Ehsaas Programme to be implemented by engaging 45 govt agencies

Street vendors in Pakistan are estimated at over a million

ISLAMABAD         -       Poverty Alleviation and Social Safety Division Secretary, Shaista Sohail Thursday said that incumbent government has recently launched Ehsaas programme, which would be implemented by engaging more than 45 government agencies at federal, provincial and local levels.

For the implementation of 134 policy actions, Ehsaas program will be engaging more than 45 government agencies at federal, provincial and local levels, she said in a seminar for the launch of a Draft Legislative Bill for the protection of street vendors’ rights.  PRIME Institute, an economic think tank, in collaboration with Friedrich Naumann Foundation, had organized a seminar.

Shaista Sohail informed that the Ehsaas programme of the government is working on the same lines for the betterment of street vendors. She was of the view that this new legislation will take its course through the parliamentary process.

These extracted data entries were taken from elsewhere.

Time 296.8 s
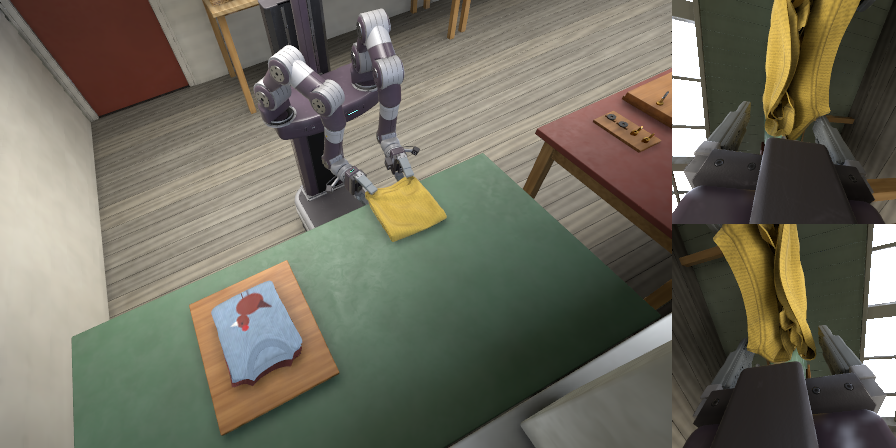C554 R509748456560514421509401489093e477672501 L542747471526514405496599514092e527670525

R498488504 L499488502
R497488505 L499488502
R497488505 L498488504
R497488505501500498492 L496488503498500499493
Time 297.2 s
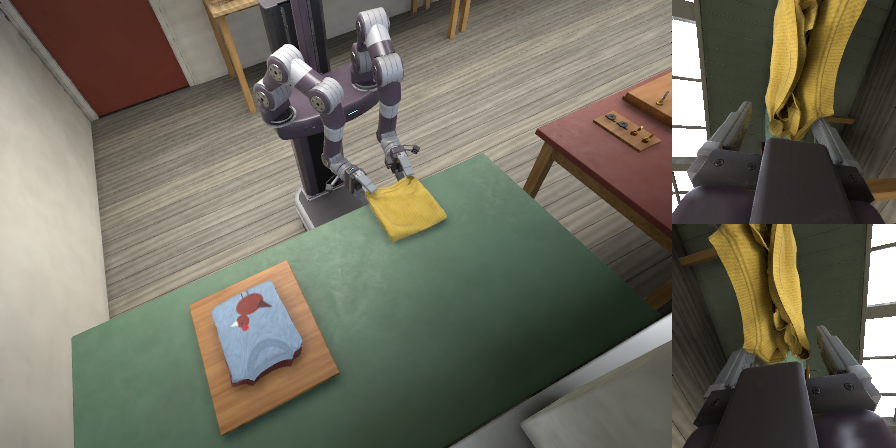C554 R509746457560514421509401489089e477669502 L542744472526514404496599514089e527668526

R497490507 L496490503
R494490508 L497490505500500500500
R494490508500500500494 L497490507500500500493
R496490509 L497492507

However, administrative actions for betterment of street vendors can be undertaken early. These administrative measures can be given legal cover under the new law. She said that Ehsaas has launched Solution Challenge Program for engaging university students for the design of innovative solutions for poverty alleviation. Government will look forward to own this proposed bill and collaborate for its early passage from the parliament. It will create a better sense for the rule of law, which will work in benefit for poor as well as richer segments of the society.  

In his welcome address, PRIME Institute Director Zia Banday, did elaborate on the 9-months efforts undertaken for the preparation of this draft bill. The project team visited 5-cities to conduct consultations and awareness campaign among street vendors and related stakeholders. It organized street vendor assemblies and working group sessions for the purpose in these cities. He mentioned about non-existence of data on number of street vendors in the country. Based on proxies of similar dataset on street vendors in comparable economies, number of street vendors are estimated at over a million in Pakistan, which are approximately contributing around $2 billion to the economy.

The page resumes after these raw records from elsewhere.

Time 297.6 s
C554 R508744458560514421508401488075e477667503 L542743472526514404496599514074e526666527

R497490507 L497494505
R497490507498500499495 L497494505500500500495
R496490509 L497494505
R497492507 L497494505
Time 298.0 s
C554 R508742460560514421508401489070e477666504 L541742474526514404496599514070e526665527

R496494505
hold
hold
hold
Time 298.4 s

Ahmed Bashir, the legal consultant and author of the draft bill, gave a detailed presentation on the rationale and structure of the bill. He did highlight the lacunas in existing legal framework for street vendors’ regulation, which lacks the intent on defining their rights and its protection. Purpose of the bill is not only to elaborate on the street vendors’ rights, but also to create wider civic participation for regulating vending.

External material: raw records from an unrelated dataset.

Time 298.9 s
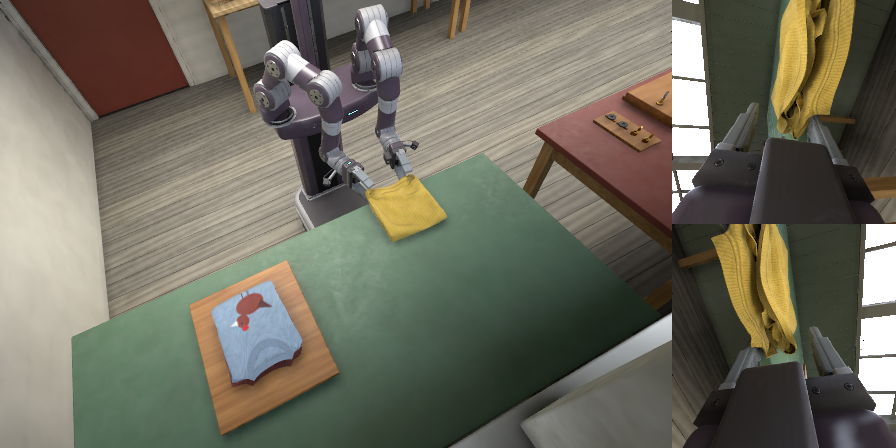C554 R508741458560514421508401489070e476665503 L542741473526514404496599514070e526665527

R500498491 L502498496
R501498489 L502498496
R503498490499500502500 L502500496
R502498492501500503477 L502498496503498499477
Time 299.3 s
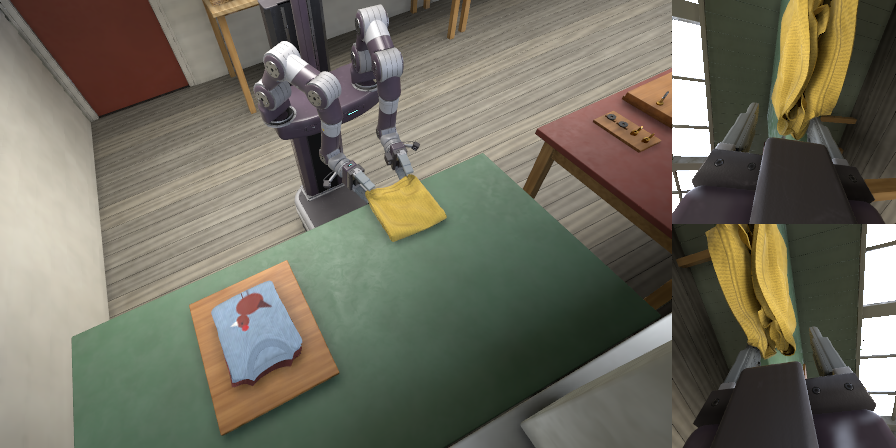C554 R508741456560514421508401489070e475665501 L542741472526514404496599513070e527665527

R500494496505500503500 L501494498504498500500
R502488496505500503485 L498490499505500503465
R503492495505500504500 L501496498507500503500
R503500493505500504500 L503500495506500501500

The proposed bill envisaged establishment of Town Vending Committee, which will have representation from Municipality, Street Vendors and Civil Society. This Committee is a major departure from prevalent practices on regulating vending in Pakistan. It is meant to safeguard livelihood of street vendors and also to reduce public space usage problems, owing to street vendors, for the general public.   

Other speakers include Munzir Elahi, Hanan Abbasi and Shimail Daud from government and development sectors. They all lauded PRIME’s efforts. They suggested a robust advocacy campaign ahead for the outreach of the draft bill.